Hollywood meets Video Conferencing

Since I haven't used any videochat software, let alone multiway video conferencing system (MVCS), I am not sure if a brief inspiration I had this afternoon is implemented or not.  The inspiration was to enhance the MVCS experience by emulating what movie directors do to help the audience follow conversations in movies.  It's Hollywood meets video conferencing.

This is how I see the system working.  When a person (A) speaks, the view changes to A.  When another person (B) breaks in, the view switches to B, but the view will briefly switch back to (A) several times while B is speaking.  When B finishes, the view switches back to A.  When A doesn't respond immediately, the view switches to show other attendents intelligently.  The intent here is to catch the facial reactions to weave the conversations into a drama so the system remembers the interaction history like who spoke when, in reaction to whom, for how long, etc.  When two people talk at the same time, the screen is divided into two parts to minimize the ping-pong effect.  Questions are also detected and 'the camera' scans the likely 'suspects' for reactions.

Brief overlaying of textual information about the person on the screen commonly seen in detective TV shows should be also useful when participants are not familiar with each other (i.e. community meeting with 1000 attendents).  It's smartly done based on whether it helps the viewer or not.

Lastly and appropriately going overboard, dramatic sounds can be injected either automatically or by participants like sounds of suspense or those funny sounds talkshow DJs like to use (video-smileys?).  Appropriate video clips (i.e.
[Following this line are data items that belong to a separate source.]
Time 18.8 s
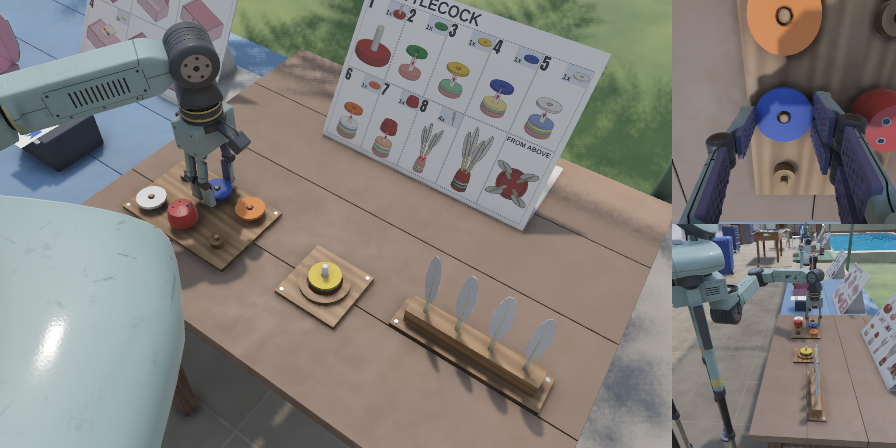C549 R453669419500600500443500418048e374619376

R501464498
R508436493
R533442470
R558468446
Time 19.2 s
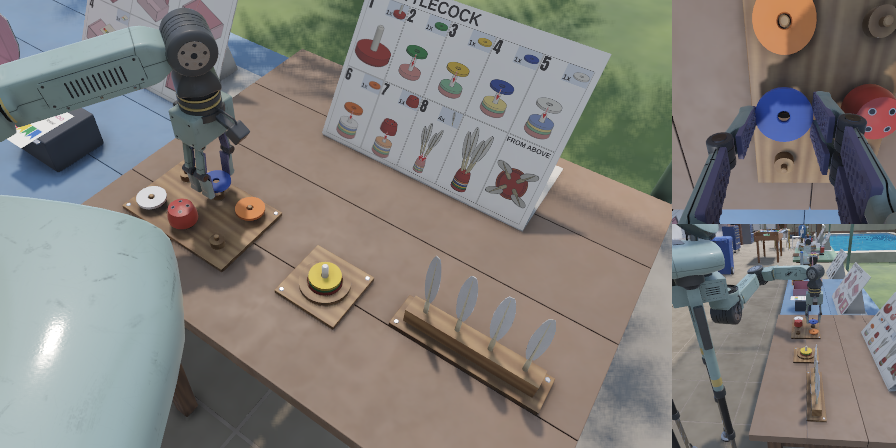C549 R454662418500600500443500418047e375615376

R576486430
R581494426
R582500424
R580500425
Three Stooges or Groucho Marx) can also be injected similarly by the moderator or attendence.

While I think it is unlikely someone haven't thought of this before, I thought the idea was interesting enough to share, just in case.

Coolplayer

When WinAmp came out, it became my default MP3 player and assigned to the task of drowning out noise from outside my office.  I was happy and kept upgrading it, but along the way I notice that WinAmp was starting to get rather big.  Do I need all that fancy graphics and features?  Not really.  I usually just turn it on and let it play while I am working or I hop from tune to tune while relaxing with a glass of wine in my hand.
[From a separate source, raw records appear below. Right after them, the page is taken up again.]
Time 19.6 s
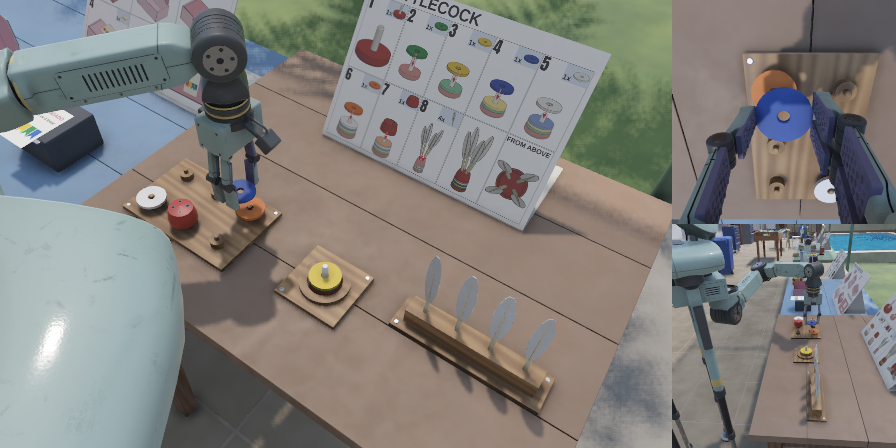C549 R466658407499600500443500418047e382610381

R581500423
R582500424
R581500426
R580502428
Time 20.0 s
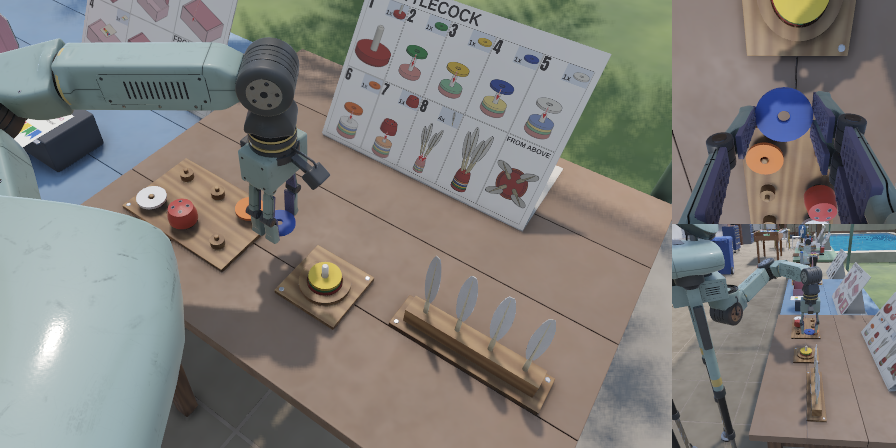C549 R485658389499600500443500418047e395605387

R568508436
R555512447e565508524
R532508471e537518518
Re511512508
Anyway, I got curious enough to see what other choices were out there and found Coolplayer, a tiny open source MP3 player for Win32.  It's written in C and it's binary consists of just one 300K EXE file.  Installation?  What installation?  Just run the EXE.  It still has too much unnecessary graphics and I think its memory footprint should stay below 5mb instead of popping up to 9mb while playing (probably to load the active MP3 file into memory) but it basically fits my needs.

OSGi

OSGi is a standard lightweight API for plugin framework (useful for building microkernels) with a bias toward the needs of network devices.  Recently it gained some momentum when the Eclipse team replaced their original plugin mechanism with OSGi (actually, they paved over it rather than replace).
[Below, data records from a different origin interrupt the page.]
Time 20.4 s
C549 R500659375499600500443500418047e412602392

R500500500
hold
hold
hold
First full version of Oscar, an implementation of OSGi, was released yesterday.  Also checkout OSGi bundle repository and this nice tutorial of how OSGi can be used.

Iranian Nukes

Iran's Foreign Minister Kamal Kharrazi recently said:

Iran will not give up its rights to the peaceful use of atomic energy as well as its right to supply nuclear fuel to its power plants.

OPEC's second largest oil producing nation needs nuclear power plants?  Note that Iran also has the world's second largest natural gas reserve.  Hmm.  Maybe they have the world's largest BS reserves they are dying to export.